放浪旅
2008年最後の日、12月31日。網走で迎えたこの日は道東から道南を廻って本州へと向かう日である。夜も明けきらぬ早朝に小雪舞う網走を出発。天候が良くないのが気がかり。
早朝の列車だけあって1両の車内は空いていたが決してガラガラではなかった。網走と釧路という2都市を結ぶ唯一の鉄路の存在感を見た気がした。
オホーツク海は荒れていた。6年前、初日の出の眩しさに目を細めたを見た北浜も、11年前に流氷のスケールに驚嘆した浜小清水も、風に舞う雪が時折真横に流れていく。

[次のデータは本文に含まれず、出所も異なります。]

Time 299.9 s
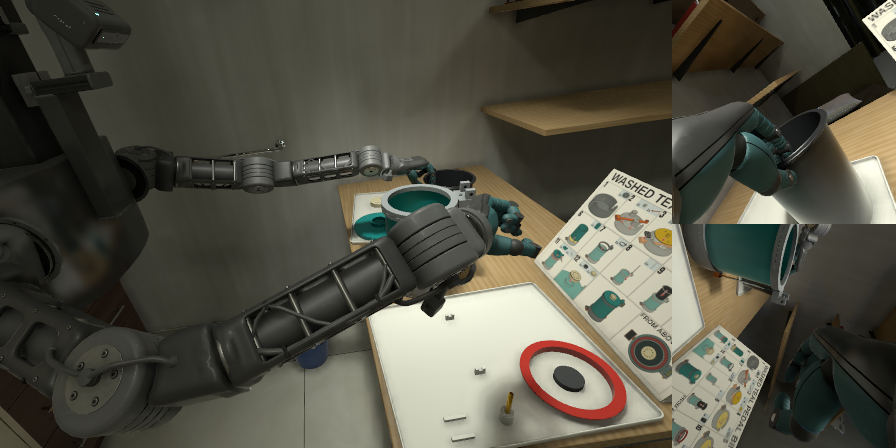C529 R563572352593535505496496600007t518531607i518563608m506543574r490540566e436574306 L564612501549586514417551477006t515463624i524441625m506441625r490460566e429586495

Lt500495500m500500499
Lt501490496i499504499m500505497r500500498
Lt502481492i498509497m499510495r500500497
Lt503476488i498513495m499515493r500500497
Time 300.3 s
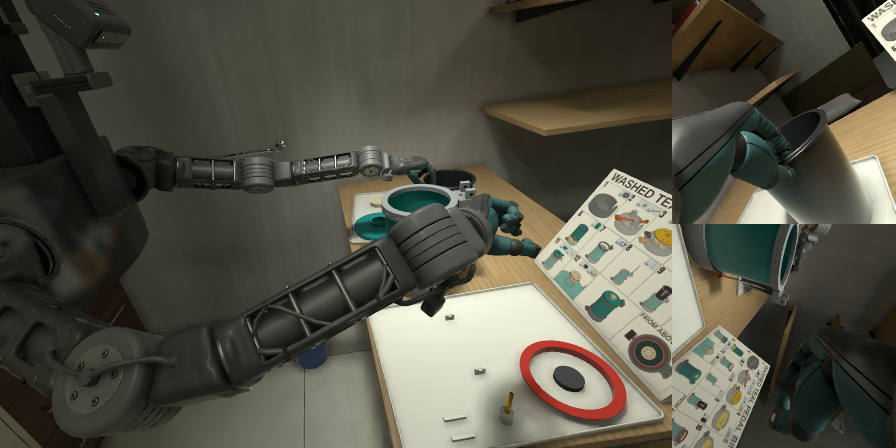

知床斜里を過ぎると2日間に渡って車窓を共にしてきたオホーツク海とお別れ。分水嶺を越えて太平洋側へと向かう。
相変わらず空模様は悪いが、対向列車とすれ違った緑(左の画像)から川湯温泉を越えると青空が広がってきた。
この天候を分けるように聳えるのが硫黄岳で、ゴツゴツした威容が車窓に見えるが、車内にいても硫黄臭がした。
硫黄岳を背にして摩周に到着すると、空はすっかり晴れており、乗客も大勢乗ってきて車内は満席になった。
早起きしたためか、車内が暖かいためか、摩周を過ぎてからは少々居眠りしてしまった。釧路湿原の真っ只中は、一見すると何もない殺風景な車窓だが、シンプルイズベストの言葉にもあるとおり見飽きることはない。ただ、茅沼では駅に隣接してタンチョウヅルが現れたり、シカが線路を横切ったり列車に接近したりで、乗客の目を楽しませていた。シカも列車の本数が少ないことを知って線路を怖がらないのだろうか。やがて列車は市街地へと入り、定刻に釧路に到着。過ぎてみればあっという間だった。
釧路といえば湿原、炭鉱、漁業といった言葉が連想されるが、もはや炭鉱はなくホームの端に飾られた太平洋炭鉱の海底炭が、日差しを浴びながらも物悲しさを漂わせていた。
道東の冬は晴れていて寒いというイメージがあるが、今回もそのイメージのままでいた。乗り換えた根室本線の車窓からは太平洋の大海原がしばらく続きはるか先の水平線に目を凝らした。
北海道の広さは天候に表れる。この日、北海道の内陸部や日本海側・オホーツク海側は大荒れで飛行機ダイヤも乱れたようだが、道東は右・下の画像のとおり晴天。
また、特急でなく各駅停車の旅なので天候の移り変わりもゆっくりと感じる。昼近く、十勝川を渡って池田に近づく頃から雲が多くなってきた。釧路から3時間余り、帯広で途中下車。
帯広といえば豚丼。いつ以来か忘れるほど久しぶりだったが、一口二口で味を思い出す。この味はどこの店でも味わったことがない。これだけでも、来た甲斐があったというものだ。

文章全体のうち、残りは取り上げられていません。